"Listen, Simon, hear what I promise you," said Jeanne Marie, laying her hard brown hand upon Simon's shoulder. "If the Austrian atones to-day for her crimes, and the executioner shows her head to the avenged people, I will give up my place at the guillotine as a knitter, will remain with you here in the Temple, will take my share in the bringing up of the little Capet, and you yourself shall make the proposition to the supervisor, that your wife like yourself shall not be allowed to leave the Temple."
"That is something I like to hear," cried Simon, delighted; "there will then be at least two of us to bear the tedium of imprisonment. So go, Jenne Marie, take your place for the last time at the guillotine, for I tell you, you will lose your bet; you will have to furnish brandy and cakes, and stay with me here at the Temple to bring up the little Capet. So go, I will go up to the platform with the boy, and wait there for your return."
He called the little Louis Charles, who was sitting on the tottering rush-chair in his room, and anxiously waiting to see whether "his master" was going to take him that day out of the dismal, dark prison.

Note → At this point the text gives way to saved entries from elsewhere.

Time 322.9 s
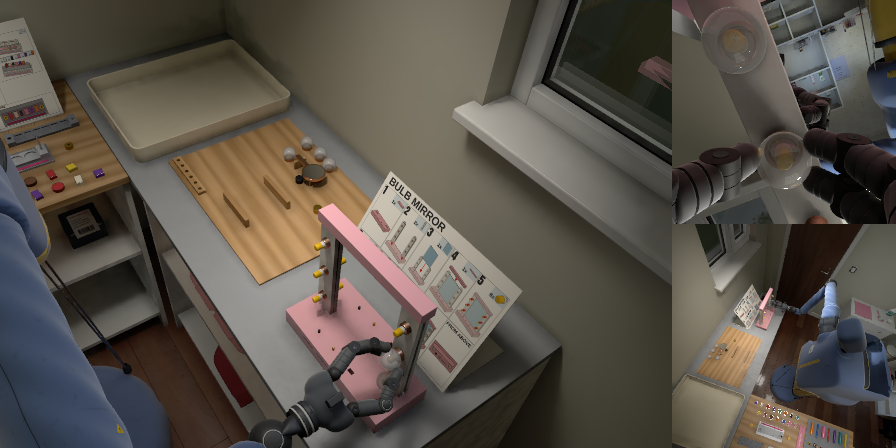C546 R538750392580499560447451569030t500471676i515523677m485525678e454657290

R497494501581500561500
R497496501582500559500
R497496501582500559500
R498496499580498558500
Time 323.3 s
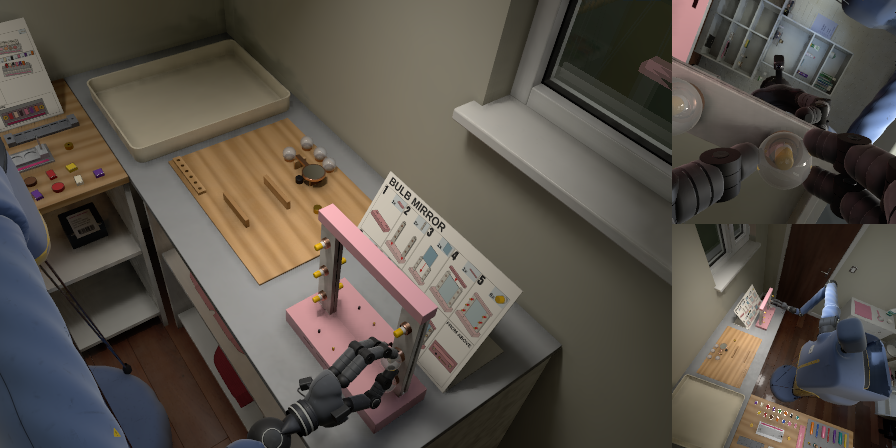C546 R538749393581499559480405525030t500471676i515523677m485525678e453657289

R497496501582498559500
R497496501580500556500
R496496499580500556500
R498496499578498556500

"Come, little Capet," cried Simon, pushing the door open with his foot—" come, we will go up on the platform. You can take your ball along and play, and I advise you to be right merry to-day, for it is a holiday for the republic, and I am going to teach you to be a good republican. So if you want to keep your back free from my straps, be jolly to-day, and play with your ball"
"Oh!" cried the child, springing forward merrily with his ball—" oh! only be good, master, I will certainly be merry, for I like to play with my ball, and I am ever so fond of holidays. What kind of one is it to-day?"
"No matter about your knowing that, you little toad!" growled Simon, who in spite of himself had compassion on the pale face of the child that looked up to him so innocently and inquiringly. "Up the staircase quick, and play and laugh."
Louis obeyed with a smile, sprang up the high steps of the winding stairway, jumped about on the platform, throwing his ball up in the air, and shouting aloud when he caught it again with his little thin hands.
Meanwhile Simon stood leaning on the iron railing that surrounded the platform, looking with his searching eyes down into the street which far below ran between the dark houses like a narrow ribbon.
The wind now brought the sustained notes of the drums to him; then he saw the street below suddenly filled with a dark mass, as if the ribbon were turning into crape that was filling all Paris.
"The people are in motion by thousands," cried Simon, delightedly, "and all rushing to the Place de la Revolution. I shall win my bet."